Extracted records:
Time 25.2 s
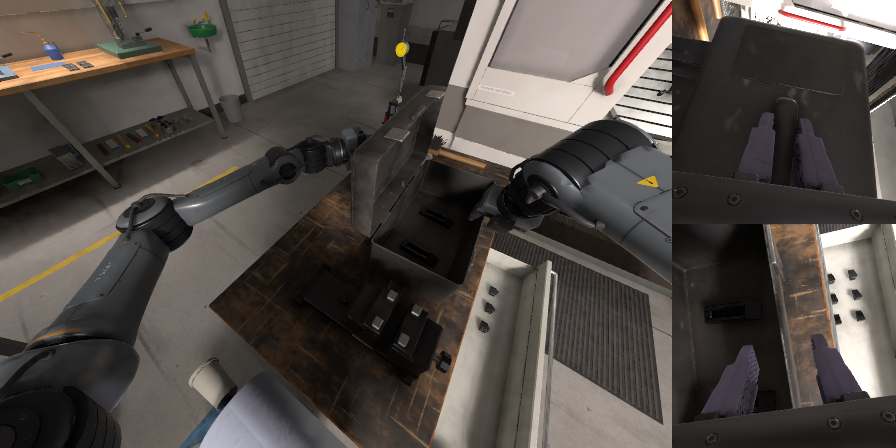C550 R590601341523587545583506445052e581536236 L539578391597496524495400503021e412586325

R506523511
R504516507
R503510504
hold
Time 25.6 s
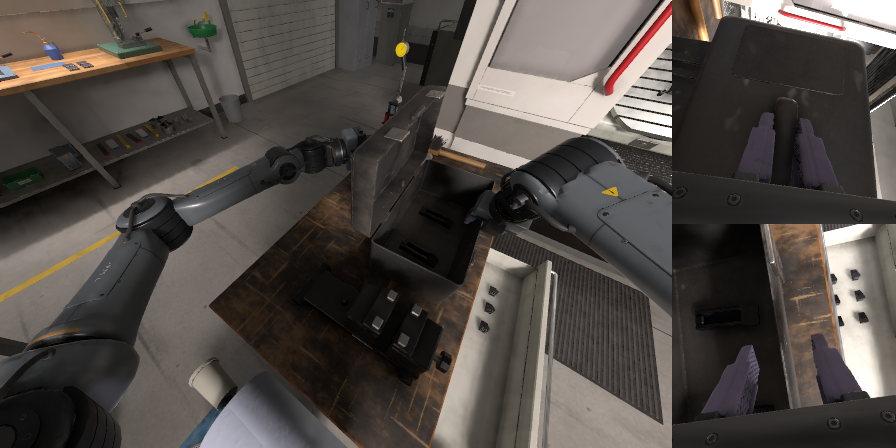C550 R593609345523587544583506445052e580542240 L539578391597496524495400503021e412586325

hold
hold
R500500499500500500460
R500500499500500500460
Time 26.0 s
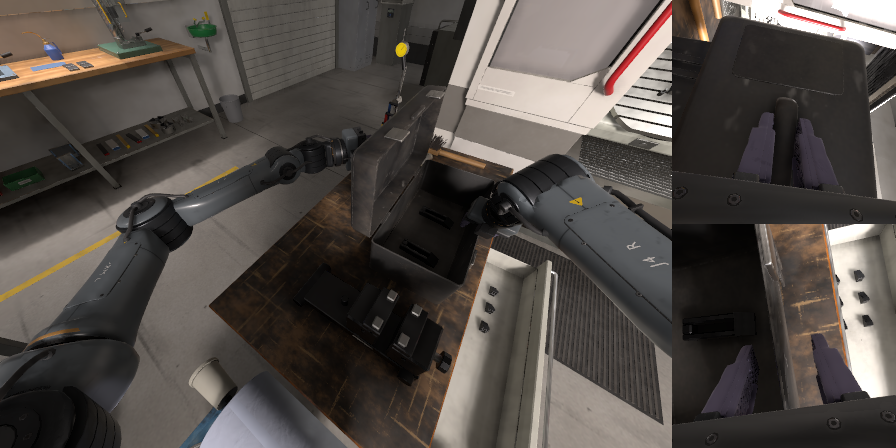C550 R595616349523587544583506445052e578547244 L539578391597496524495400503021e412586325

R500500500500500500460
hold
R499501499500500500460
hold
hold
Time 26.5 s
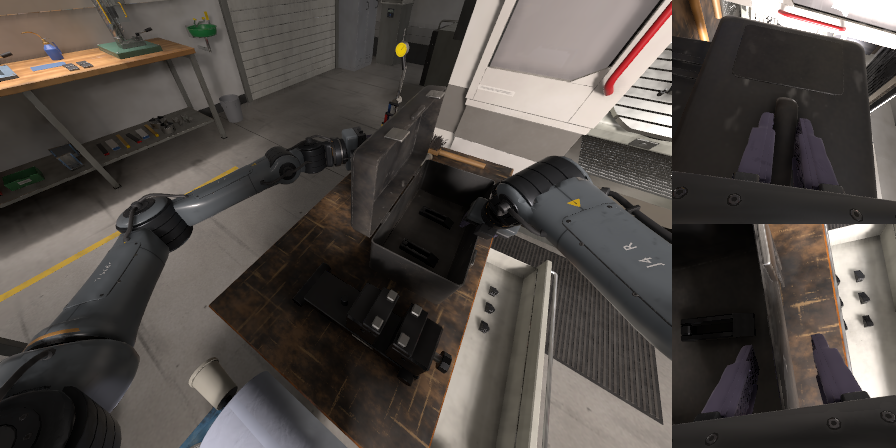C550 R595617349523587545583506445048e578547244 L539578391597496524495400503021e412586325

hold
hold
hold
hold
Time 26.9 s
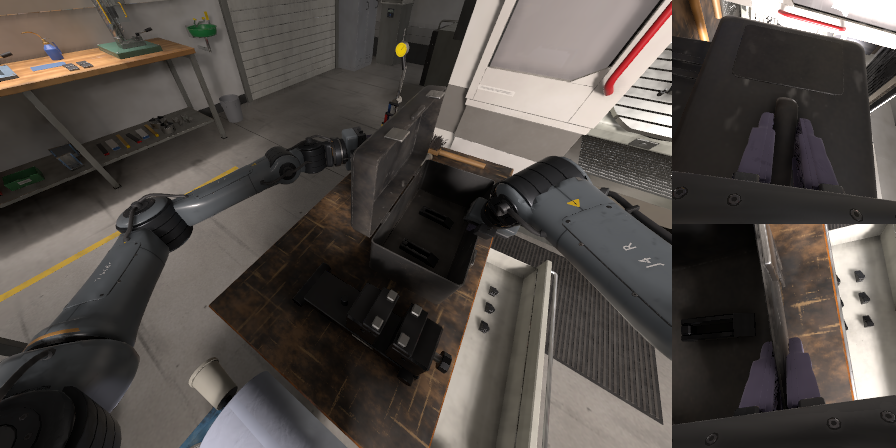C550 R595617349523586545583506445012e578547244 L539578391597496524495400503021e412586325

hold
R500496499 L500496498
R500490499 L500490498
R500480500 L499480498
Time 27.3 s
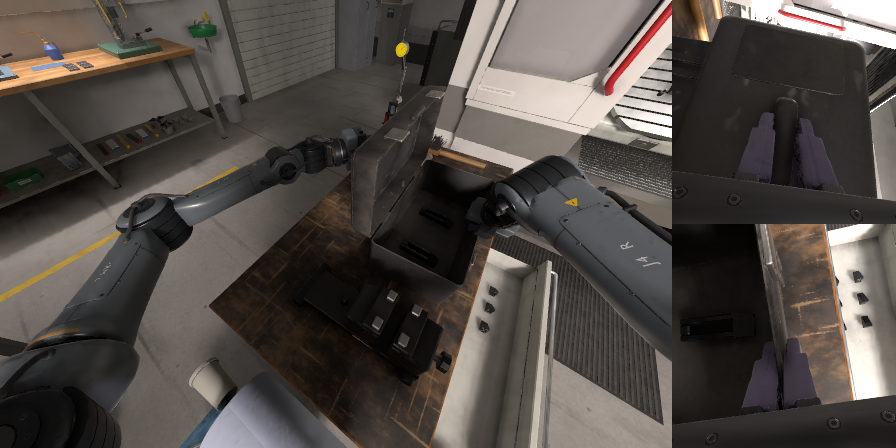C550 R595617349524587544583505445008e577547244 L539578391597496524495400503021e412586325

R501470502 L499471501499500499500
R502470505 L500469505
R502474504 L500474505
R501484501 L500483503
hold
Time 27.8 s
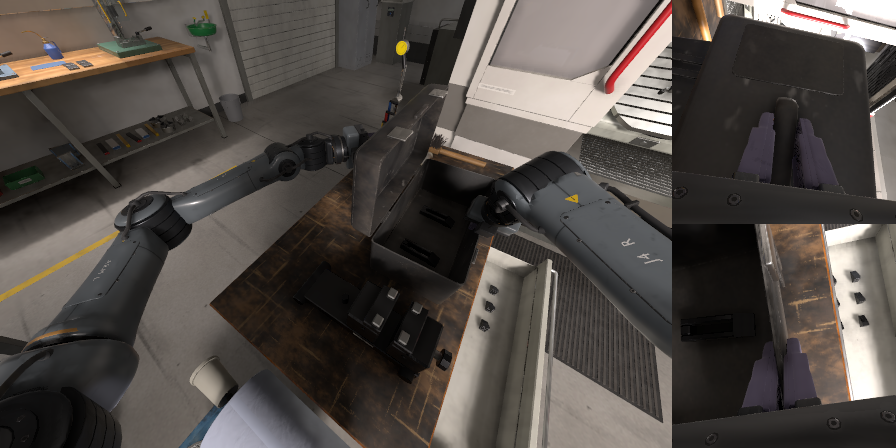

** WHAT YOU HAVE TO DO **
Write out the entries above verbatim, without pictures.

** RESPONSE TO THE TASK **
Time 25.2 s
C550 R590601341523587545583506445052e581536236 L539578391597496524495400503021e412586325

R506523511
R504516507
R503510504
hold
Time 25.6 s
C550 R593609345523587544583506445052e580542240 L539578391597496524495400503021e412586325

hold
hold
R500500499500500500460
R500500499500500500460
Time 26.0 s
C550 R595616349523587544583506445052e578547244 L539578391597496524495400503021e412586325

R500500500500500500460
hold
R499501499500500500460
hold
hold
Time 26.5 s
C550 R595617349523587545583506445048e578547244 L539578391597496524495400503021e412586325

hold
hold
hold
hold
Time 26.9 s
C550 R595617349523586545583506445012e578547244 L539578391597496524495400503021e412586325

hold
R500496499 L500496498
R500490499 L500490498
R500480500 L499480498
Time 27.3 s
C550 R595617349524587544583505445008e577547244 L539578391597496524495400503021e412586325

R501470502 L499471501499500499500
R502470505 L500469505
R502474504 L500474505
R501484501 L500483503
hold
Time 27.8 s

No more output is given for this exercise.